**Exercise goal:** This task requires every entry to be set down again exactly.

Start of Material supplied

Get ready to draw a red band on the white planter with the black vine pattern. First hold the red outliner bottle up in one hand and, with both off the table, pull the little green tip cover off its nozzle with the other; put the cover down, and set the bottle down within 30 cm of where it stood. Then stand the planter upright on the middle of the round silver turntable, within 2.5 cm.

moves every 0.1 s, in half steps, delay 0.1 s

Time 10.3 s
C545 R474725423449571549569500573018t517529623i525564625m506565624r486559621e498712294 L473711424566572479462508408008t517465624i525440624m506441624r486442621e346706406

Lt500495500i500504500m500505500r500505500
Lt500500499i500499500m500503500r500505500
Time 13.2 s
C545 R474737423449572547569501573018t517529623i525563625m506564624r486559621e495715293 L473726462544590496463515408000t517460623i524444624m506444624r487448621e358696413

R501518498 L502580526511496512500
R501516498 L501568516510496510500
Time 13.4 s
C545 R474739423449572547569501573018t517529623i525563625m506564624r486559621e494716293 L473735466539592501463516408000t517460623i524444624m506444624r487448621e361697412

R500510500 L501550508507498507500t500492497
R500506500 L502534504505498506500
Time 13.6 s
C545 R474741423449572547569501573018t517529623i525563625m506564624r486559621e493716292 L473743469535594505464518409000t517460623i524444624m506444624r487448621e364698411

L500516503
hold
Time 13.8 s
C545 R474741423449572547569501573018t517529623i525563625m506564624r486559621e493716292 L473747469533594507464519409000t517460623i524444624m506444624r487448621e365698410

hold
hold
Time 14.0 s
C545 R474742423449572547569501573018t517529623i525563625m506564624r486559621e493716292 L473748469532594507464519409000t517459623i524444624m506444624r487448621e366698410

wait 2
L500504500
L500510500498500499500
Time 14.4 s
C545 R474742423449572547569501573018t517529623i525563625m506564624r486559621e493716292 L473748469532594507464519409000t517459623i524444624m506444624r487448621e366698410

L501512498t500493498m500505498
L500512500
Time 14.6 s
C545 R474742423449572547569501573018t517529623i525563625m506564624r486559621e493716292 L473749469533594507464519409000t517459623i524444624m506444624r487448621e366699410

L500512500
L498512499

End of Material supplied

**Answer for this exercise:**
Get ready to draw a red band on the white planter with the black vine pattern. First hold the red outliner bottle up in one hand and, with both off the table, pull the little green tip cover off its nozzle with the other; put the cover down, and set the bottle down within 30 cm of where it stood. Then stand the planter upright on the middle of the round silver turntable, within 2.5 cm.

moves every 0.1 s, in half steps, delay 0.1 s

Time 10.3 s
C545 R474725423449571549569500573018t517529623i525564625m506565624r486559621e498712294 L473711424566572479462508408008t517465624i525440624m506441624r486442621e346706406

Lt500495500i500504500m500505500r500505500
Lt500500499i500499500m500503500r500505500
Time 13.2 s
C545 R474737423449572547569501573018t517529623i525563625m506564624r486559621e495715293 L473726462544590496463515408000t517460623i524444624m506444624r487448621e358696413

R501518498 L502580526511496512500
R501516498 L501568516510496510500
Time 13.4 s
C545 R474739423449572547569501573018t517529623i525563625m506564624r486559621e494716293 L473735466539592501463516408000t517460623i524444624m506444624r487448621e361697412

R500510500 L501550508507498507500t500492497
R500506500 L502534504505498506500
Time 13.6 s
C545 R474741423449572547569501573018t517529623i525563625m506564624r486559621e493716292 L473743469535594505464518409000t517460623i524444624m506444624r487448621e364698411

L500516503
hold
Time 13.8 s
C545 R474741423449572547569501573018t517529623i525563625m506564624r486559621e493716292 L473747469533594507464519409000t517460623i524444624m506444624r487448621e365698410

hold
hold
Time 14.0 s
C545 R474742423449572547569501573018t517529623i525563625m506564624r486559621e493716292 L473748469532594507464519409000t517459623i524444624m506444624r487448621e366698410

wait 2
L500504500
L500510500498500499500
Time 14.4 s
C545 R474742423449572547569501573018t517529623i525563625m506564624r486559621e493716292 L473748469532594507464519409000t517459623i524444624m506444624r487448621e366698410

L501512498t500493498m500505498
L500512500
Time 14.6 s
C545 R474742423449572547569501573018t517529623i525563625m506564624r486559621e493716292 L473749469533594507464519409000t517459623i524444624m506444624r487448621e366699410

L500512500
L498512499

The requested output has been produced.